Sebenarnya, saya percaya bahwa larangan tak tertulis terhadap antropomorfisme adalah sisa-sisa Abad Kegelapan yang sudah ketinggalan zaman ketika otoritas agama menyangkal adanya hubungan langsung antara manusia dan ciptaan Tuhan lainnya. Meskipun saya dapat melihat nilai konsep tersebut ketika orang mencoba membuat antropomorfisasi bola lampu, radio, atau pisau saku, saya tidak melihatnya sebagai kritik yang valid ketika diterapkan pada organisme hidup. Manusia adalah organisme multiseluler — kita harus secara inheren berbagi pola perilaku dasar dengan sel kita sendiri.
Namun, saya tahu bahwa diperlukan pergeseran persepsi untuk mengakui paralel itu. Secara historis, kepercayaan Yahudi-Kristen kita telah membuat kita berpikir demikian we adalah makhluk cerdas yang diciptakan dalam proses yang terpisah dan berbeda dari semua tumbuhan dan hewan lainnya. Pandangan ini membuat kita memandang rendah makhluk yang lebih rendah sebagai bentuk kehidupan non-cerdas, terutama organisme pada anak tangga evolusi kehidupan yang lebih rendah.

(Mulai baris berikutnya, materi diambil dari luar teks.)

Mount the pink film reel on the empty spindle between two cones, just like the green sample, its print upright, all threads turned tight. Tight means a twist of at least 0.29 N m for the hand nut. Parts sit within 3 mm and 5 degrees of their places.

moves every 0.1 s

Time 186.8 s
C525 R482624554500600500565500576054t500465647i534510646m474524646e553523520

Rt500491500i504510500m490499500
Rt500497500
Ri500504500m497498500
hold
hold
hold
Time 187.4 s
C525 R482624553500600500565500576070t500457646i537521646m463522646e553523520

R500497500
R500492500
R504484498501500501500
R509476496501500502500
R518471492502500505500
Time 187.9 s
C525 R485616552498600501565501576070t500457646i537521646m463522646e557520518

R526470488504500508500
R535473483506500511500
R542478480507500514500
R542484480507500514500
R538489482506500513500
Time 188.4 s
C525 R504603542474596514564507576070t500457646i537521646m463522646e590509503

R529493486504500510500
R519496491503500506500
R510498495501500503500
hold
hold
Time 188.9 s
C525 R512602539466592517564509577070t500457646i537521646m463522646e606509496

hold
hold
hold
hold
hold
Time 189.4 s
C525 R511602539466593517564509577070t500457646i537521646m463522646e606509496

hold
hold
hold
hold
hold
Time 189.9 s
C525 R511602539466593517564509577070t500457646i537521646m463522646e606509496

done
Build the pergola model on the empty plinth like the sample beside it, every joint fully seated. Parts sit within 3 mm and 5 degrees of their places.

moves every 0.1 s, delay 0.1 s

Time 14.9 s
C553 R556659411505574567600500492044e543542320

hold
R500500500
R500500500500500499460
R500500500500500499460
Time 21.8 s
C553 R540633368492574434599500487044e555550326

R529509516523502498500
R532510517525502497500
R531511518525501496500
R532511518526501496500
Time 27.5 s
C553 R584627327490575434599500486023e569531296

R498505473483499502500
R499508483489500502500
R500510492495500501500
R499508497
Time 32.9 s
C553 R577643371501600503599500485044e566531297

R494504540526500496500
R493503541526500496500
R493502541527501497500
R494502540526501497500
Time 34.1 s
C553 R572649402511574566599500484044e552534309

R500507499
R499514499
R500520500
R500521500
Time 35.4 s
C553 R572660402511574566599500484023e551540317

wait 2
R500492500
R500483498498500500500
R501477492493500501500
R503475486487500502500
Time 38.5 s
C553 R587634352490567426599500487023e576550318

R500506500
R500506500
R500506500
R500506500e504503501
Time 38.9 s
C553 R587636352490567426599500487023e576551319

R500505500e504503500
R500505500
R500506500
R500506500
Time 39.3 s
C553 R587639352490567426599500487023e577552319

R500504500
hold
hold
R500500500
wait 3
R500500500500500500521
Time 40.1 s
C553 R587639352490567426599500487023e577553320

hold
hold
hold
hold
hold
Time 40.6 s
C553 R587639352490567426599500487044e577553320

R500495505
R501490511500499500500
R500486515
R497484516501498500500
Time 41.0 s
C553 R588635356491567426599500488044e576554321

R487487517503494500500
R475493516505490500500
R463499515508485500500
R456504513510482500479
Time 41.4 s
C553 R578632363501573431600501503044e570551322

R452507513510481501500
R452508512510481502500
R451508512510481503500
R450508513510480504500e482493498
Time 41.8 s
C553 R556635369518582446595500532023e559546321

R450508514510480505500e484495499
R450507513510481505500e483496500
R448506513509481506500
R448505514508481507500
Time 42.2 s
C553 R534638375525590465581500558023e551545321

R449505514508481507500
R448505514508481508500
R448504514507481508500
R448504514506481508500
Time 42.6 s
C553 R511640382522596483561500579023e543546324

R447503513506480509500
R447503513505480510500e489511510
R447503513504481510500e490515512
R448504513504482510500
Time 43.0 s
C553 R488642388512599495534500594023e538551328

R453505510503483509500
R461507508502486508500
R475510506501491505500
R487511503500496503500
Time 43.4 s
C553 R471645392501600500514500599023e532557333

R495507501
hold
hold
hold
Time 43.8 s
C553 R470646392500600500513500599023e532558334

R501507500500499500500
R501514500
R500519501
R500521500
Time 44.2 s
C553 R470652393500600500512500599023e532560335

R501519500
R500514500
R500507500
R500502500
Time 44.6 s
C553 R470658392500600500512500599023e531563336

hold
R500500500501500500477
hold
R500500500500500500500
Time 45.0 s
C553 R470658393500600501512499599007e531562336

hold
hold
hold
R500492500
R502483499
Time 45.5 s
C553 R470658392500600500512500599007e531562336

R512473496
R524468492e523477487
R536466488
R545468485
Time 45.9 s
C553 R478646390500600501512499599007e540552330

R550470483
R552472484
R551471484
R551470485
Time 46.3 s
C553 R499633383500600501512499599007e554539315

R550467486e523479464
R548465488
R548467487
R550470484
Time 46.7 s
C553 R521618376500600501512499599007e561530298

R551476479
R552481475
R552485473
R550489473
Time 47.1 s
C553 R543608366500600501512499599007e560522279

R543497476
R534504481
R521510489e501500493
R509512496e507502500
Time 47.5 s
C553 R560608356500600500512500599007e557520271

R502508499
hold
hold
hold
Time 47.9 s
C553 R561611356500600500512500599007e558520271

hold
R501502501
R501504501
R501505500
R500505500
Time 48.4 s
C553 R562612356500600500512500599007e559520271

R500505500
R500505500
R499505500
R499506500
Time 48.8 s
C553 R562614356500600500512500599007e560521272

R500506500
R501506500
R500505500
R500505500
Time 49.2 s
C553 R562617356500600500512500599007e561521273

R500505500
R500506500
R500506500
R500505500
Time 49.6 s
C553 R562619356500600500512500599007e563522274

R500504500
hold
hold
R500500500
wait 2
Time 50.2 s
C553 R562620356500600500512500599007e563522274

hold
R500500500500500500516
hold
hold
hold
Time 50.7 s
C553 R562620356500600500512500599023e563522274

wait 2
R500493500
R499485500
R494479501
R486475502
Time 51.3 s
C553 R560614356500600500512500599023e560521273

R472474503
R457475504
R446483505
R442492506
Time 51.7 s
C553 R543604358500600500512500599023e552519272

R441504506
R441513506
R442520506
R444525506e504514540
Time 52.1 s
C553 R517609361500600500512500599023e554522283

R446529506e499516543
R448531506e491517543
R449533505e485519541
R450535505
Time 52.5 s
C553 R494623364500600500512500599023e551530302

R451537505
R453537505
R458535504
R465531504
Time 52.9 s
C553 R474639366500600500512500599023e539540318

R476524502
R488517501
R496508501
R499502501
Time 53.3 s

Tidak ada yang bisa lebih jauh dari kebenaran. Ketika kita mengamati manusia lain sebagai entitas individu atau melihat diri kita di cermin sebagai organisme individu, di satu sisi, kita benar, setidaknya dari perspektif tingkat pengamatan kita. Namun, jika saya menurunkan Anda ke ukuran sel individu sehingga Anda dapat melihat tubuh Anda dari perspektif itu, itu akan menawarkan pandangan dunia yang sama sekali baru. Ketika Anda melihat kembali diri Anda dari perspektif itu, Anda tidak akan melihat diri Anda sebagai satu kesatuan. Anda akan melihat diri Anda sebagai komunitas yang ramai dengan lebih dari 50 triliun sel individu.